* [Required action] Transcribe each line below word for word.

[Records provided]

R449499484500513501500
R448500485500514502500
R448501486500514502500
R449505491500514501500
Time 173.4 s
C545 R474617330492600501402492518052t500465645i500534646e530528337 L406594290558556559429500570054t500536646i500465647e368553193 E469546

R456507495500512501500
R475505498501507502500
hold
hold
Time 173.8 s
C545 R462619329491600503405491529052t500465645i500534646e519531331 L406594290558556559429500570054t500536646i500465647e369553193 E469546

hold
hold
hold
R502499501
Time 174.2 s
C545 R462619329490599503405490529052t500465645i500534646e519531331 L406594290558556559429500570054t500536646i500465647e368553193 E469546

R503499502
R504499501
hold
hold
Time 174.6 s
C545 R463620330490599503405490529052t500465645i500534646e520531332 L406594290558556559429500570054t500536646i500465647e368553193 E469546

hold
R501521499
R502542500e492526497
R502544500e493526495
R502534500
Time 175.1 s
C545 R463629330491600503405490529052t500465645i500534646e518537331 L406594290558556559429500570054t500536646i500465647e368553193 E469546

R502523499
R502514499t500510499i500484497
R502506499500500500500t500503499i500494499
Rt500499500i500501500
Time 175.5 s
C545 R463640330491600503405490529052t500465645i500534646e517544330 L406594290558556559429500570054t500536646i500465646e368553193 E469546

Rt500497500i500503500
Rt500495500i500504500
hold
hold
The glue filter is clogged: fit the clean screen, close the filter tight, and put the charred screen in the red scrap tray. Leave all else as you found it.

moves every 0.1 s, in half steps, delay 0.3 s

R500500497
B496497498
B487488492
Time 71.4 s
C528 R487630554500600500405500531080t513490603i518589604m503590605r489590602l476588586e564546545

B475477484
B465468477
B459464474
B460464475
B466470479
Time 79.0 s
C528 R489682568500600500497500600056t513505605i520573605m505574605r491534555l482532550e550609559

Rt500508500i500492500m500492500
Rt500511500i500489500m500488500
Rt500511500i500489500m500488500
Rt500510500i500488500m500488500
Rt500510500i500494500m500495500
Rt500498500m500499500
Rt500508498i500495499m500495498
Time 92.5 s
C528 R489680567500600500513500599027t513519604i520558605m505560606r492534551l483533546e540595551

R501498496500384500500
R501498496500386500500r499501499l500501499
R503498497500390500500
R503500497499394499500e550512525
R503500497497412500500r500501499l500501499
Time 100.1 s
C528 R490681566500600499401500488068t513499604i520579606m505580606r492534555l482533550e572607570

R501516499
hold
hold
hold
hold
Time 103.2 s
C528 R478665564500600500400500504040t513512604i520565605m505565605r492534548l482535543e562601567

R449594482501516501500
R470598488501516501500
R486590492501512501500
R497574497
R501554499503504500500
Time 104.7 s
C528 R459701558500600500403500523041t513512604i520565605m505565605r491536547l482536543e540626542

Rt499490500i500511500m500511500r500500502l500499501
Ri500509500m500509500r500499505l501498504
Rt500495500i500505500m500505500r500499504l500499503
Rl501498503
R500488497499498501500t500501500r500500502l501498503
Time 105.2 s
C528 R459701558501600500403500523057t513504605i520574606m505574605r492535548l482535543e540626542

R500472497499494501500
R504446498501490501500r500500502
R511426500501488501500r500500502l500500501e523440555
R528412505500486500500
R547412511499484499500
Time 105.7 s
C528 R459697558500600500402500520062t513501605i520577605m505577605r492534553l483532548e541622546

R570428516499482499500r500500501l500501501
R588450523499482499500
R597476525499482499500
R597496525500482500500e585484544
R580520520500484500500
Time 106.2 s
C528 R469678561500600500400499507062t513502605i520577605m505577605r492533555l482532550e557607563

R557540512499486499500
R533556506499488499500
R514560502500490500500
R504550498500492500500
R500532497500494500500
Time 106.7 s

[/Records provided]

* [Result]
R449499484500513501500
R448500485500514502500
R448501486500514502500
R449505491500514501500
Time 173.4 s
C545 R474617330492600501402492518052t500465645i500534646e530528337 L406594290558556559429500570054t500536646i500465647e368553193 E469546

R456507495500512501500
R475505498501507502500
hold
hold
Time 173.8 s
C545 R462619329491600503405491529052t500465645i500534646e519531331 L406594290558556559429500570054t500536646i500465647e369553193 E469546

hold
hold
hold
R502499501
Time 174.2 s
C545 R462619329490599503405490529052t500465645i500534646e519531331 L406594290558556559429500570054t500536646i500465647e368553193 E469546

R503499502
R504499501
hold
hold
Time 174.6 s
C545 R463620330490599503405490529052t500465645i500534646e520531332 L406594290558556559429500570054t500536646i500465647e368553193 E469546

hold
R501521499
R502542500e492526497
R502544500e493526495
R502534500
Time 175.1 s
C545 R463629330491600503405490529052t500465645i500534646e518537331 L406594290558556559429500570054t500536646i500465647e368553193 E469546

R502523499
R502514499t500510499i500484497
R502506499500500500500t500503499i500494499
Rt500499500i500501500
Time 175.5 s
C545 R463640330491600503405490529052t500465645i500534646e517544330 L406594290558556559429500570054t500536646i500465646e368553193 E469546

Rt500497500i500503500
Rt500495500i500504500
hold
hold
The glue filter is clogged: fit the clean screen, close the filter tight, and put the charred screen in the red scrap tray. Leave all else as you found it.

moves every 0.1 s, in half steps, delay 0.3 s

R500500497
B496497498
B487488492
Time 71.4 s
C528 R487630554500600500405500531080t513490603i518589604m503590605r489590602l476588586e564546545

B475477484
B465468477
B459464474
B460464475
B466470479
Time 79.0 s
C528 R489682568500600500497500600056t513505605i520573605m505574605r491534555l482532550e550609559

Rt500508500i500492500m500492500
Rt500511500i500489500m500488500
Rt500511500i500489500m500488500
Rt500510500i500488500m500488500
Rt500510500i500494500m500495500
Rt500498500m500499500
Rt500508498i500495499m500495498
Time 92.5 s
C528 R489680567500600500513500599027t513519604i520558605m505560606r492534551l483533546e540595551

R501498496500384500500
R501498496500386500500r499501499l500501499
R503498497500390500500
R503500497499394499500e550512525
R503500497497412500500r500501499l500501499
Time 100.1 s
C528 R490681566500600499401500488068t513499604i520579606m505580606r492534555l482533550e572607570

R501516499
hold
hold
hold
hold
Time 103.2 s
C528 R478665564500600500400500504040t513512604i520565605m505565605r492534548l482535543e562601567

R449594482501516501500
R470598488501516501500
R486590492501512501500
R497574497
R501554499503504500500
Time 104.7 s
C528 R459701558500600500403500523041t513512604i520565605m505565605r491536547l482536543e540626542

Rt499490500i500511500m500511500r500500502l500499501
Ri500509500m500509500r500499505l501498504
Rt500495500i500505500m500505500r500499504l500499503
Rl501498503
R500488497499498501500t500501500r500500502l501498503
Time 105.2 s
C528 R459701558501600500403500523057t513504605i520574606m505574605r492535548l482535543e540626542

R500472497499494501500
R504446498501490501500r500500502
R511426500501488501500r500500502l500500501e523440555
R528412505500486500500
R547412511499484499500
Time 105.7 s
C528 R459697558500600500402500520062t513501605i520577605m505577605r492534553l483532548e541622546

R570428516499482499500r500500501l500501501
R588450523499482499500
R597476525499482499500
R597496525500482500500e585484544
R580520520500484500500
Time 106.2 s
C528 R469678561500600500400499507062t513502605i520577605m505577605r492533555l482532550e557607563

R557540512499486499500
R533556506499488499500
R514560502500490500500
R504550498500492500500
R500532497500494500500
Time 106.7 s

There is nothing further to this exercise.